TJMG 5000213-92.2025.8.13.0684
PENALEMENTA: DIREITO ADMINISTRATIVO E PROCESSUAL CIVIL. MANDADO DE SEGURANÇA. SERVIDOR PÚBLICO MUNICIPAL. REMOÇÃO EX OFFICIO. ATO ADMINISTRATIVO DISCRICIONÁRIO. MOTIVAÇÃO EXISTENTE. AUSÊNCIA DE PROVA PRÉ-CONSTITUÍDA DE DESVIO DE FINALIDADE OU PERSEGUIÇÃO POLÍTICA. LEGALIDADE DO ATO. RECURSO DESPROVIDO.
I. CASO EM EXAME
1. Apelação cível interposta contra sentença que denegou a segurança pleiteada em mandado de segurança impetrado contra ato do Prefeito Municipal de Engenheiro Caldas, consistente na remoção de servidora da Escola Municipal Pré-Escolar Brás Monteiro para a Creche Municipal Vovó Chichica, com alteração do turno de trabalho do período matutino para o vespertino. A impetrante sustenta a ocorrência de perseguição política, desvio de finalidade, ausência de motivação e prejuízo ao tratamento psicológico, requerendo o restabelecimento da lotação e do turno originais.
II. QUESTÃO EM DISCUSSÃO
2. Há duas questões em discussão: (i) definir se o ato administrativo de remoção da servidora observou os requisitos de legalidade e motivação; (ii) estabelecer se houve comprovação de desvio de finalidade ou perseguição política aptos a invalidar o ato administrativo.
III. RAZÕES DE DECIDIR
3. A remoção ex officio de servidor público constitui ato administrativo discricionário, inserido no poder de organização da Administração Pública, inexistindo direito subjetivo à inamovibilidade do servidor. Não obstante, a discricionariedade administrativa encontra limites nos princípios constitucionais da legalidade, motivação, impessoalidade e moralidade, sendo cabível o controle jurisdicional apenas quanto à legalidade do ato, sem incursão no mérito administrativo.

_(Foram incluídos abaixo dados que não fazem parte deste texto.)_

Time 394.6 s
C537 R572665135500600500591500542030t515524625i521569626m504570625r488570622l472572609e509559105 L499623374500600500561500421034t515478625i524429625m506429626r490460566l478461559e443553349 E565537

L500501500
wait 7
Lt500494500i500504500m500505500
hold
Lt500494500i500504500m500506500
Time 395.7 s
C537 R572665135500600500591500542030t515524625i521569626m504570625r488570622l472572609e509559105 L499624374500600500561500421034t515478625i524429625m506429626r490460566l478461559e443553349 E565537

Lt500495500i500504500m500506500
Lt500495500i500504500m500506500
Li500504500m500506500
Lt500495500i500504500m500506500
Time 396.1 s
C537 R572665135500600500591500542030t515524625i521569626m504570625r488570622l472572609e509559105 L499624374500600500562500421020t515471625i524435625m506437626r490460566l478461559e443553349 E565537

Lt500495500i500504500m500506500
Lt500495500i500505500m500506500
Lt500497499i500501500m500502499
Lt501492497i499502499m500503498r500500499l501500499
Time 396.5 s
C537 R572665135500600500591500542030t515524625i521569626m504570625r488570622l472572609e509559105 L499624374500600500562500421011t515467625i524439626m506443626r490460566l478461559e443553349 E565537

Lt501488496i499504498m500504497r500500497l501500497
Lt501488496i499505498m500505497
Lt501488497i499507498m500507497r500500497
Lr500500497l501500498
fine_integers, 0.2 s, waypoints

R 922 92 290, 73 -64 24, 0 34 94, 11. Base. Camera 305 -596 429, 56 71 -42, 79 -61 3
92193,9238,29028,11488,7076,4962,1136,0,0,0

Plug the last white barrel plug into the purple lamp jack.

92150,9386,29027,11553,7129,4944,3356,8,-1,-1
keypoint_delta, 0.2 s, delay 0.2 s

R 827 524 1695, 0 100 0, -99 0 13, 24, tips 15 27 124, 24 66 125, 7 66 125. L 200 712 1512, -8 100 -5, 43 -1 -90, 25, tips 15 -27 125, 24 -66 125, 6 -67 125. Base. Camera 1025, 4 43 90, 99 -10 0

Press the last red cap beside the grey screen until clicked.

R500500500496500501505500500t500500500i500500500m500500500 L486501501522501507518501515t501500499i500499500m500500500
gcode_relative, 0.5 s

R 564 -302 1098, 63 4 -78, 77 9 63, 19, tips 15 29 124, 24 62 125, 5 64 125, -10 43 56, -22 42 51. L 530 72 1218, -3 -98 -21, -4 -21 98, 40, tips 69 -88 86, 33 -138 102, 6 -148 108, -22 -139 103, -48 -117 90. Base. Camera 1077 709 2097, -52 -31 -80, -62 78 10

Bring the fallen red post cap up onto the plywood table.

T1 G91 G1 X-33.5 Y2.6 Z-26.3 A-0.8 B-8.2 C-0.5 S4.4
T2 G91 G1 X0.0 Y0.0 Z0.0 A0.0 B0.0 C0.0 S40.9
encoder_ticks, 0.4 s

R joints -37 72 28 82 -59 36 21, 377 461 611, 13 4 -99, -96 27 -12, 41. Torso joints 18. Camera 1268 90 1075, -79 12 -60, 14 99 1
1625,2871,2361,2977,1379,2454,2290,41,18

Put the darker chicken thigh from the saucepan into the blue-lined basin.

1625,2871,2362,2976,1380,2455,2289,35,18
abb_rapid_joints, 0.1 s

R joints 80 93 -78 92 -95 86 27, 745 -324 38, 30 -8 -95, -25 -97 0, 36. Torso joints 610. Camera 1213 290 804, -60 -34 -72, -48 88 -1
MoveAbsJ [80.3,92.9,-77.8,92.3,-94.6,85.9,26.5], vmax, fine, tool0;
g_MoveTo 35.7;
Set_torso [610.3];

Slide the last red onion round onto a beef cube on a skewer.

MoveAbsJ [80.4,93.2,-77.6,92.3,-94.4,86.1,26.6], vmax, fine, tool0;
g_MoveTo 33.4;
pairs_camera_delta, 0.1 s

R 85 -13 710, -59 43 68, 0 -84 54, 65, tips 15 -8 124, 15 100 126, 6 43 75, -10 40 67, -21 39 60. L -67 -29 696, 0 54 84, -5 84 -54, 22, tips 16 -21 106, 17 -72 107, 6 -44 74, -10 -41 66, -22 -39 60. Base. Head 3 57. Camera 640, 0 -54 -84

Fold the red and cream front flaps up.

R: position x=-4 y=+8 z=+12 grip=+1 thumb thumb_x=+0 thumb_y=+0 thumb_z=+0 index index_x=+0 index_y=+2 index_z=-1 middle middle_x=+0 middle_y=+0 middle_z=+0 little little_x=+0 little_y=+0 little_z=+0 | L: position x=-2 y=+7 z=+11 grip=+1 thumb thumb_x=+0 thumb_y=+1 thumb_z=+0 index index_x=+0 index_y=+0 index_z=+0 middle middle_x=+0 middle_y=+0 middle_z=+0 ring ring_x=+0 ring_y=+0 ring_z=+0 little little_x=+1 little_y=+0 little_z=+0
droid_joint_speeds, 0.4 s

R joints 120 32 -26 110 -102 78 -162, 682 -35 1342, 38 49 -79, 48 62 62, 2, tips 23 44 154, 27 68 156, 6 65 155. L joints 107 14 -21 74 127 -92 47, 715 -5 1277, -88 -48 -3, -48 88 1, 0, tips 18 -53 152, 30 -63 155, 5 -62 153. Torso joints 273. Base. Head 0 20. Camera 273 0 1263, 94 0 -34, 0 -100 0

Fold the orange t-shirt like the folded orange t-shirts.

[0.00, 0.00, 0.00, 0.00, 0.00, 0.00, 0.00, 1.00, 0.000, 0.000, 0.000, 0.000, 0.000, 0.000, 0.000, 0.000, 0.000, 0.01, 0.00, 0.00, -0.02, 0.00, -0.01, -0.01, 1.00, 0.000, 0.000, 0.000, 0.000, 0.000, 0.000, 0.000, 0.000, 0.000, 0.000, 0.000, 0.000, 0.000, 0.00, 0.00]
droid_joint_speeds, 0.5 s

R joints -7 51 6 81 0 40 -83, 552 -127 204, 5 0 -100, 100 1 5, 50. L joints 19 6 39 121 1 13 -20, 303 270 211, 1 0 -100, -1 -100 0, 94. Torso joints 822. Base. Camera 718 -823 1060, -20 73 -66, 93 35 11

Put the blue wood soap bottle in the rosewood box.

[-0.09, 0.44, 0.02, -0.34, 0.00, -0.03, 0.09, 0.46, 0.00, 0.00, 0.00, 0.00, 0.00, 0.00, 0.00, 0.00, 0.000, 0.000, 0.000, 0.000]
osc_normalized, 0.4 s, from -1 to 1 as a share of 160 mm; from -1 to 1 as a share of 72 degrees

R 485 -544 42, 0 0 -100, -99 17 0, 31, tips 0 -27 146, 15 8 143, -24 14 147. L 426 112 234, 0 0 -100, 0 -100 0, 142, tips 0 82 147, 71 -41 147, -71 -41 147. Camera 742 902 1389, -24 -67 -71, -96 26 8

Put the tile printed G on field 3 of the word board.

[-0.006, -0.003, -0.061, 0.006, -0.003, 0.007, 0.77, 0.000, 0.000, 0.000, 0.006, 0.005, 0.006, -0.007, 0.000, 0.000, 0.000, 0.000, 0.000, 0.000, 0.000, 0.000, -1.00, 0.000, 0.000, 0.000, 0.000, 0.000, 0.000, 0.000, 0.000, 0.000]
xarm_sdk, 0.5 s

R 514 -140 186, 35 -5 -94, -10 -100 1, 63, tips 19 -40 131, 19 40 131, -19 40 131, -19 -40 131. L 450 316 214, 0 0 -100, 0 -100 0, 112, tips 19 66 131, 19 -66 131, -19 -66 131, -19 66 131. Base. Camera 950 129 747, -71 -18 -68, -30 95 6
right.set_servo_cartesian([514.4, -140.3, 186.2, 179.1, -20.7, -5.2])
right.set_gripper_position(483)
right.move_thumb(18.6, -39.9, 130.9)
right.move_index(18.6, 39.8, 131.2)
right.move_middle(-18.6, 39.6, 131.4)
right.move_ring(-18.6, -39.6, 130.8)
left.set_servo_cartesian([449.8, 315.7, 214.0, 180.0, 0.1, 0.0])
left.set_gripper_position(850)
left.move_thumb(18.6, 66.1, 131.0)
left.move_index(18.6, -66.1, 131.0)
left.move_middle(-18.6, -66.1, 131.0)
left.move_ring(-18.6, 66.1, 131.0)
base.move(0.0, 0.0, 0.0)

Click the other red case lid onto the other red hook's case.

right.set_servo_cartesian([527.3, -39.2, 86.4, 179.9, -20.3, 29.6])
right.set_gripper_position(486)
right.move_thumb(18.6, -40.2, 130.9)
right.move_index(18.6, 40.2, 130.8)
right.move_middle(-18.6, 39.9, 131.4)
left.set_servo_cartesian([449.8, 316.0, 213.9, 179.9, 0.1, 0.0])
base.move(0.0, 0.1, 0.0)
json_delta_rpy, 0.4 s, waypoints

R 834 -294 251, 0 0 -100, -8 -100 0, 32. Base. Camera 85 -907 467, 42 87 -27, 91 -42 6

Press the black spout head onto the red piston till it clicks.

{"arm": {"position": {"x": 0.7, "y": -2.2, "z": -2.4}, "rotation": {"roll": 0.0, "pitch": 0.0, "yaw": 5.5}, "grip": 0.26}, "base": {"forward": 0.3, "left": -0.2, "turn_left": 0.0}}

4. A comunicação inicial verbal da remoção configura vício formal posteriormente suprido pela apresentação da Portaria nº 093/2025 e do Memorando da Secretaria Municipal de Educação, que expuseram motivadamente a necessidade de reorganização pedagógica e administrativa da rede municipal de ensino.
5. A motivação posterior do ato administrativo é admitida pela jurisprudência do Superior Tribunal de Justiça, desde que demonstre a vinculação do ato ao interesse público e à necessidade do serviço.
6. A alegação de desvio de finalidade ou perseguição política em mandado de segurança exige prova pré-constituída inequívoca, não suprida por meros indícios consistentes no vínculo familiar com opositor político do gestor municipal, máxime considerando a presunção de legitimidade do ato administrativo, especialmente diante da motivação vinculada ao interesse público.
IV. DISPOSITIVO
7. Recurso desprovido.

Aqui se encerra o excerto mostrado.